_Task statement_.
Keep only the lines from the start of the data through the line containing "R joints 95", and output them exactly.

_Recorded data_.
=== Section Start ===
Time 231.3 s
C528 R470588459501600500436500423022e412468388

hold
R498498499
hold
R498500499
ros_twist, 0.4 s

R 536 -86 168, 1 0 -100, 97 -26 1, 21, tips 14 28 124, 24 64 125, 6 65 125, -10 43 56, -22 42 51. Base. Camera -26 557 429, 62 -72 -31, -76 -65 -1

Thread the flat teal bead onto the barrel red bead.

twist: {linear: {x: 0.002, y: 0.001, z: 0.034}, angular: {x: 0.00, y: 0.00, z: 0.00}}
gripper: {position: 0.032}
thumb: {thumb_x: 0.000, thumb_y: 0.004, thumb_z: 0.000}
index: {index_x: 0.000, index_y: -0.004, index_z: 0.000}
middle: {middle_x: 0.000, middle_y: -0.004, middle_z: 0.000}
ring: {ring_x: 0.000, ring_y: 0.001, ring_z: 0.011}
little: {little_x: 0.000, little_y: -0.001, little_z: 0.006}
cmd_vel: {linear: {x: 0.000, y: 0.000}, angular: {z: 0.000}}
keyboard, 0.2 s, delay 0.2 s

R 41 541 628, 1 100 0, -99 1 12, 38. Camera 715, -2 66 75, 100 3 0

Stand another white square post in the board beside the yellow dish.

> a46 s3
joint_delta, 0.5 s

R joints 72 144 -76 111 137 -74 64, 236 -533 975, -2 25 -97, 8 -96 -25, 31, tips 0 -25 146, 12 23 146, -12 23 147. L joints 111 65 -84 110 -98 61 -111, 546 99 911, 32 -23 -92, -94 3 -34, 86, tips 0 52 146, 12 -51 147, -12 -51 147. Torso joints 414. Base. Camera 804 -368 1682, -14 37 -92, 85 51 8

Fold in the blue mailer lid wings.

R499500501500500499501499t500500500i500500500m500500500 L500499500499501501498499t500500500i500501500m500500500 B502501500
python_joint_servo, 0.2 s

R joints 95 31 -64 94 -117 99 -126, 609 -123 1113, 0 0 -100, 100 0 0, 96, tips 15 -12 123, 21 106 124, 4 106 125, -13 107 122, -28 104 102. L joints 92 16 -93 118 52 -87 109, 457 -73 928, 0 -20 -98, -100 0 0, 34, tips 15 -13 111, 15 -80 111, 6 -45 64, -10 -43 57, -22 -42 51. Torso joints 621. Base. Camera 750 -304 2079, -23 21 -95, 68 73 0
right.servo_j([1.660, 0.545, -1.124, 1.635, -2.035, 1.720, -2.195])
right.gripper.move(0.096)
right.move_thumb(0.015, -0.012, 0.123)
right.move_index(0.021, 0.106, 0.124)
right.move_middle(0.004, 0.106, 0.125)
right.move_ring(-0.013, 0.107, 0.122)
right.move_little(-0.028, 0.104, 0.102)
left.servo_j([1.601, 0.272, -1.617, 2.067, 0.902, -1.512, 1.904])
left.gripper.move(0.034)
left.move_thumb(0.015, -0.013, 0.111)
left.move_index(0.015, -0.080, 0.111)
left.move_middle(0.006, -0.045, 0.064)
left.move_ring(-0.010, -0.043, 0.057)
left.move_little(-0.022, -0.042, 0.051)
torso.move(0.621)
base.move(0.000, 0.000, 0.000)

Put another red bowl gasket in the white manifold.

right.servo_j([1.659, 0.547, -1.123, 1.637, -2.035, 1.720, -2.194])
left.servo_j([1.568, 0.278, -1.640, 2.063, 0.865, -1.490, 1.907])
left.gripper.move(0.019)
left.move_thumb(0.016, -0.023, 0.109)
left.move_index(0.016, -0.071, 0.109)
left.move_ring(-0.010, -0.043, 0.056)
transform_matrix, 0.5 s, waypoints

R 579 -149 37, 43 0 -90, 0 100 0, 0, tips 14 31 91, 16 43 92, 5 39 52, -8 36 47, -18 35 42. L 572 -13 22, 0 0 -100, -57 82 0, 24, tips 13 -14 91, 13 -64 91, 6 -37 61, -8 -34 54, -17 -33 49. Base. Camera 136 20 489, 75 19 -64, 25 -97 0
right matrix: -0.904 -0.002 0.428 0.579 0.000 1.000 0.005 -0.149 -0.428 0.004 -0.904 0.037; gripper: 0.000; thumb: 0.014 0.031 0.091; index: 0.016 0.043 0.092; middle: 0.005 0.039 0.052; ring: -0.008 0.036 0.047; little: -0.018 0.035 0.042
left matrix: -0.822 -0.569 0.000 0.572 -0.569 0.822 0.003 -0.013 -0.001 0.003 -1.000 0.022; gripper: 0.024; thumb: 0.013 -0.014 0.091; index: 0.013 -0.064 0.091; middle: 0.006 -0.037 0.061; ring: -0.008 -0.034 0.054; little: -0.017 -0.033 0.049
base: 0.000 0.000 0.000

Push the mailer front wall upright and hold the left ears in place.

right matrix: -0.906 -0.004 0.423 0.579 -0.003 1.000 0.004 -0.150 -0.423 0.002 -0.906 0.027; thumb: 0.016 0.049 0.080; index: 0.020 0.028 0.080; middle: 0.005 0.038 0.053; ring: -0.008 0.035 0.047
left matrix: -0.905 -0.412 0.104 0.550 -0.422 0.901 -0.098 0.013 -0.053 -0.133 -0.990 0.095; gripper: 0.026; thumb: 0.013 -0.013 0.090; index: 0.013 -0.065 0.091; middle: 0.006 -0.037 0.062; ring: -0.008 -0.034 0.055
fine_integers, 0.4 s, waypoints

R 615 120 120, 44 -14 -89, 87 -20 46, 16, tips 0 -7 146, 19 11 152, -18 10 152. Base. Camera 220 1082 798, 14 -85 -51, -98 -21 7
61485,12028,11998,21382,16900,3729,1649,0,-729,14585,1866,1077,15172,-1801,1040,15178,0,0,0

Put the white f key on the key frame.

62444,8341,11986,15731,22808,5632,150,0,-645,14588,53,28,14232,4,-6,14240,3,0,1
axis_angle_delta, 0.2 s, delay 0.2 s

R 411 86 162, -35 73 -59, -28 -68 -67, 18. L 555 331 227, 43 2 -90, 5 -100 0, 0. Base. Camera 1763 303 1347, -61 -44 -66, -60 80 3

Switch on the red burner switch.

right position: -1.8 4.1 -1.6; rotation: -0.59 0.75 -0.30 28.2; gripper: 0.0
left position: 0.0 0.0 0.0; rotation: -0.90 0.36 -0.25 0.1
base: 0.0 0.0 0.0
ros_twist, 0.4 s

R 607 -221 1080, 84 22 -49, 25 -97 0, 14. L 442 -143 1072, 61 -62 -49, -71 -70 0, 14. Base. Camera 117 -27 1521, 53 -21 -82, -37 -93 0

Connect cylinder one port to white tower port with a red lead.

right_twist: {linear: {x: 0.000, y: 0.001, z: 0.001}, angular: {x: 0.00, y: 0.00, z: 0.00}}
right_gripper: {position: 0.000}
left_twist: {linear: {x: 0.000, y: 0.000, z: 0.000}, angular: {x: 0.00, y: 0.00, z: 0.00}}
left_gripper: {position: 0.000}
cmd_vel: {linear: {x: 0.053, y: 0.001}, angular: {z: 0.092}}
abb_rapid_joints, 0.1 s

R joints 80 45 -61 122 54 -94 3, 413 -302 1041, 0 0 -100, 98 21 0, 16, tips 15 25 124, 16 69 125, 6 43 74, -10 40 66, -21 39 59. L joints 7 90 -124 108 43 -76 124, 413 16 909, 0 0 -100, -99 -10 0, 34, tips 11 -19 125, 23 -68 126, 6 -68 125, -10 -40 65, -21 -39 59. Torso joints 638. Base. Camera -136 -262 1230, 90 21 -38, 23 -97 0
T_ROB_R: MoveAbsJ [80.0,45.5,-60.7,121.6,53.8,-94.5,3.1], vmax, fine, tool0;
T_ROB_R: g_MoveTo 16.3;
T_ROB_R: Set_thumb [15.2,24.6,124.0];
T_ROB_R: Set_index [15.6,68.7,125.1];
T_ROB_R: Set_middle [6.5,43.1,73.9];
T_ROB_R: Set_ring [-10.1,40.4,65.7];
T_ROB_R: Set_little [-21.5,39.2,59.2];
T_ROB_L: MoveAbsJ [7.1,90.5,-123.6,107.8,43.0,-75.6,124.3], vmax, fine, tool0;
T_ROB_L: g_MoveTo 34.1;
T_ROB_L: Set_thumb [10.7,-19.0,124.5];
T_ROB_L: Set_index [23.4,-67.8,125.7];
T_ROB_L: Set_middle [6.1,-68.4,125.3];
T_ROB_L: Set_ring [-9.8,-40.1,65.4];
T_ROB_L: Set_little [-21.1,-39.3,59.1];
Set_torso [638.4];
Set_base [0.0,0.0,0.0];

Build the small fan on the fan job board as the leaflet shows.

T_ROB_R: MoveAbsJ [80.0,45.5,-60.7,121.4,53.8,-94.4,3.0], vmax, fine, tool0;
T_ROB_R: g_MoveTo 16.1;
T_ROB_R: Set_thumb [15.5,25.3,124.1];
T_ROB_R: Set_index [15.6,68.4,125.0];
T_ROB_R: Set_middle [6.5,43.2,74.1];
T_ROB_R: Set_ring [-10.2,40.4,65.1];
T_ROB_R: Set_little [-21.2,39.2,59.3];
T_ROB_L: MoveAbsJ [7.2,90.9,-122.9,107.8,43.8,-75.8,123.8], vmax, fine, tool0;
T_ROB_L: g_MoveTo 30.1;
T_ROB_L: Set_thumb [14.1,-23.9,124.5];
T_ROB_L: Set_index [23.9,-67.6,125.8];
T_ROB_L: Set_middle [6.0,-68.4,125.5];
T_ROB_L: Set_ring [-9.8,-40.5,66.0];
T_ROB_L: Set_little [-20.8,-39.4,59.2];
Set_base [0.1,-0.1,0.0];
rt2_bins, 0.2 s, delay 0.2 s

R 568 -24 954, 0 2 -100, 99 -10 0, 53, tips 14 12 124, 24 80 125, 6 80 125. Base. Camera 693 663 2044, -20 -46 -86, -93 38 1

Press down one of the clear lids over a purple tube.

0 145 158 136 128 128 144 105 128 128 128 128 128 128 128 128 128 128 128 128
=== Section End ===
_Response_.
Time 231.3 s
C528 R470588459501600500436500423022e412468388

hold
R498498499
hold
R498500499
ros_twist, 0.4 s

R 536 -86 168, 1 0 -100, 97 -26 1, 21, tips 14 28 124, 24 64 125, 6 65 125, -10 43 56, -22 42 51. Base. Camera -26 557 429, 62 -72 -31, -76 -65 -1

Thread the flat teal bead onto the barrel red bead.

twist: {linear: {x: 0.002, y: 0.001, z: 0.034}, angular: {x: 0.00, y: 0.00, z: 0.00}}
gripper: {position: 0.032}
thumb: {thumb_x: 0.000, thumb_y: 0.004, thumb_z: 0.000}
index: {index_x: 0.000, index_y: -0.004, index_z: 0.000}
middle: {middle_x: 0.000, middle_y: -0.004, middle_z: 0.000}
ring: {ring_x: 0.000, ring_y: 0.001, ring_z: 0.011}
little: {little_x: 0.000, little_y: -0.001, little_z: 0.006}
cmd_vel: {linear: {x: 0.000, y: 0.000}, angular: {z: 0.000}}
keyboard, 0.2 s, delay 0.2 s

R 41 541 628, 1 100 0, -99 1 12, 38. Camera 715, -2 66 75, 100 3 0

Stand another white square post in the board beside the yellow dish.

> a46 s3
joint_delta, 0.5 s

R joints 72 144 -76 111 137 -74 64, 236 -533 975, -2 25 -97, 8 -96 -25, 31, tips 0 -25 146, 12 23 146, -12 23 147. L joints 111 65 -84 110 -98 61 -111, 546 99 911, 32 -23 -92, -94 3 -34, 86, tips 0 52 146, 12 -51 147, -12 -51 147. Torso joints 414. Base. Camera 804 -368 1682, -14 37 -92, 85 51 8

Fold in the blue mailer lid wings.

R499500501500500499501499t500500500i500500500m500500500 L500499500499501501498499t500500500i500501500m500500500 B502501500
python_joint_servo, 0.2 s

R joints 95 31 -64 94 -117 99 -126, 609 -123 1113, 0 0 -100, 100 0 0, 96, tips 15 -12 123, 21 106 124, 4 106 125, -13 107 122, -28 104 102. L joints 92 16 -93 118 52 -87 109, 457 -73 928, 0 -20 -98, -100 0 0, 34, tips 15 -13 111, 15 -80 111, 6 -45 64, -10 -43 57, -22 -42 51. Torso joints 621. Base. Camera 750 -304 2079, -23 21 -95, 68 73 0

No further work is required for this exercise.